The delays in a rail network and, more in general, the performances of the service are influenced by the topological structure of the network. The notion is that a more resilient and/or robust network should guarantee lower cascade delays and faster recovery in case of disruptions. In this chapter, the different multi-scale rail networks (this includes both local London overground rail services and national major rail services) in morning peak-hours are analysed separately and the results are compared with the **Public Performance Measures** provided by the ORR (Office of Rail and Road),^{8} an independent regulator that monitors the rail industry’s health and safety performance. ORR holds Network Rail^{9} the company that, with 20 000 miles of track, owns, operates and develops Britain’s railway infrastructure.

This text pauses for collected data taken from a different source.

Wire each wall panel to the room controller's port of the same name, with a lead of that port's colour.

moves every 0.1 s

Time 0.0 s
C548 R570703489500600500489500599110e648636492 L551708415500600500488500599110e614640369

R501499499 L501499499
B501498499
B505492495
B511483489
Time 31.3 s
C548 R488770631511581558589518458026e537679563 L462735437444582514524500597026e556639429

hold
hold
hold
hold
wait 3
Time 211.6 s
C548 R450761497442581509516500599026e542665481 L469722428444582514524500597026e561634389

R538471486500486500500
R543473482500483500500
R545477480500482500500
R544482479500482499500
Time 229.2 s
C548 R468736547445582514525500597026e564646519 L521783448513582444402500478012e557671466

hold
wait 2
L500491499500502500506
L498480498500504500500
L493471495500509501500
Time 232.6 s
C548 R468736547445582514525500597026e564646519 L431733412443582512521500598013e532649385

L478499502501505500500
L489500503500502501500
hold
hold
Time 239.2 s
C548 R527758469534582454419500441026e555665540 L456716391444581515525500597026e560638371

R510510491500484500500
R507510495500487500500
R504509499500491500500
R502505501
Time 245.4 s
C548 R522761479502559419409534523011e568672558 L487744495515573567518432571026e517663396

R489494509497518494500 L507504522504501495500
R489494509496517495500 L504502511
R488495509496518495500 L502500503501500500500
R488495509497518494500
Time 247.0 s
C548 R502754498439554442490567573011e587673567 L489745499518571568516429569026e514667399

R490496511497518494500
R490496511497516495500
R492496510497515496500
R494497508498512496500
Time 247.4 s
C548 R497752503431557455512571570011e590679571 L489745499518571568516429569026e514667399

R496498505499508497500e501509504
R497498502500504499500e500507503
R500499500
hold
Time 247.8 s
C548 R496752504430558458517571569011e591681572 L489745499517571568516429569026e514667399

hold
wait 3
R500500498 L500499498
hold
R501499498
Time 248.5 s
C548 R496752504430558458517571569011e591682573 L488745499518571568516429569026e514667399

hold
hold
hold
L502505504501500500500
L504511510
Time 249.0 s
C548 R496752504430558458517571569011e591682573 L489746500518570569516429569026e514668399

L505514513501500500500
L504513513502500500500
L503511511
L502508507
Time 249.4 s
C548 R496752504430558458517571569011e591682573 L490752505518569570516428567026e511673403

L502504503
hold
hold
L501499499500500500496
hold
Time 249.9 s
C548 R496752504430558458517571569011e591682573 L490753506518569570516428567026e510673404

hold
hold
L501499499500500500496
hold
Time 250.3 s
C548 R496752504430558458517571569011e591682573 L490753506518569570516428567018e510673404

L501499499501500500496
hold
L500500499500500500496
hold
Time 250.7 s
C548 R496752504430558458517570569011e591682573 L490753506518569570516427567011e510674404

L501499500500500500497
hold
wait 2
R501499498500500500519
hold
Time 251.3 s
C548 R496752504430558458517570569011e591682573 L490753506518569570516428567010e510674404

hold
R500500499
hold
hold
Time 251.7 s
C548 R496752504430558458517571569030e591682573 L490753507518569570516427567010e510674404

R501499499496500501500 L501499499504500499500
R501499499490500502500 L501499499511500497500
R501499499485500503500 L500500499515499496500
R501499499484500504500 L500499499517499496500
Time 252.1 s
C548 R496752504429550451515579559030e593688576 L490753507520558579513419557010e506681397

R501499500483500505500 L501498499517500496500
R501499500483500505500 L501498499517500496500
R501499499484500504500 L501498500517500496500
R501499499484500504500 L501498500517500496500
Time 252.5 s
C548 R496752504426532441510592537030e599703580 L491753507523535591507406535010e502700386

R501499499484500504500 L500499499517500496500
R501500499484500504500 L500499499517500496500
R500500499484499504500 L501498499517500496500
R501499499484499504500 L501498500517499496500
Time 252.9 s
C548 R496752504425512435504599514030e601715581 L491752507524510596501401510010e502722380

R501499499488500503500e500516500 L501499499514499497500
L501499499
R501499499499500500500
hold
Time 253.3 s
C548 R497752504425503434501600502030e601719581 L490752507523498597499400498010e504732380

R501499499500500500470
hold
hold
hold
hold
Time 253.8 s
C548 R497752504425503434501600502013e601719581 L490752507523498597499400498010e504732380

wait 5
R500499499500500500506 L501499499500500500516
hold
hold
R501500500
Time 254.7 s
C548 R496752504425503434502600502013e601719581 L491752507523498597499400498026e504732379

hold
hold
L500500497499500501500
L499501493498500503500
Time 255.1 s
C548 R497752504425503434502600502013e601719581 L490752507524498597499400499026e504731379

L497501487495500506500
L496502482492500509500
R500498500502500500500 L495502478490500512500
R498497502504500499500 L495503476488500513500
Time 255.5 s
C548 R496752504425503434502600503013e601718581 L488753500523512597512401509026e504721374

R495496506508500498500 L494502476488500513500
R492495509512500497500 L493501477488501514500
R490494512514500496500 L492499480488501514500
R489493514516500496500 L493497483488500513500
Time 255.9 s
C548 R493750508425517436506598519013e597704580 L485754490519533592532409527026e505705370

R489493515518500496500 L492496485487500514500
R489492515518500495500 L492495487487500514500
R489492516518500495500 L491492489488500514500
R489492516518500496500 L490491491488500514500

In particular, two performance measures are used in our comparison:

**PPM**. The *Public Performance Measure* combines figures for punctuality and reliability into a single performance measure. Usually, it shows the percentage of trains which arrive at their terminating station within 5 min (for London and South East and regional services) or 10 min (for long distance services).^{10} In this paper, for the sake of clarity, we define the **oPPM** with the opposite value of the PPM ($\text{oPPM}\hspace{0.17em}=100\text{\%}-\text{PPM}$). oPPM is the percentage of trains which do not arrive at their terminating station within 5 or 10 min (depending on the distance).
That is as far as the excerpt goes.